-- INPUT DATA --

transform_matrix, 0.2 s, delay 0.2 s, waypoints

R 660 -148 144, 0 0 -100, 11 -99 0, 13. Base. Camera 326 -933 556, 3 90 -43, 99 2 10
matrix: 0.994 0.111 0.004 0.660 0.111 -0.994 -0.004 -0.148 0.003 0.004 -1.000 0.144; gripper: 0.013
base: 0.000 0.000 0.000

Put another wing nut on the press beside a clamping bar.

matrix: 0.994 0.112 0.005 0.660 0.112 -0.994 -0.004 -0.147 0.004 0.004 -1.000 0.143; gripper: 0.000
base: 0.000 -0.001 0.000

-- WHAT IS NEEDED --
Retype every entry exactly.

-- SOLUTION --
transform_matrix, 0.2 s, delay 0.2 s, waypoints

R 660 -148 144, 0 0 -100, 11 -99 0, 13. Base. Camera 326 -933 556, 3 90 -43, 99 2 10
matrix: 0.994 0.111 0.004 0.660 0.111 -0.994 -0.004 -0.148 0.003 0.004 -1.000 0.144; gripper: 0.013
base: 0.000 0.000 0.000

Put another wing nut on the press beside a clamping bar.

matrix: 0.994 0.112 0.005 0.660 0.112 -0.994 -0.004 -0.147 0.004 0.004 -1.000 0.143; gripper: 0.000
base: 0.000 -0.001 0.000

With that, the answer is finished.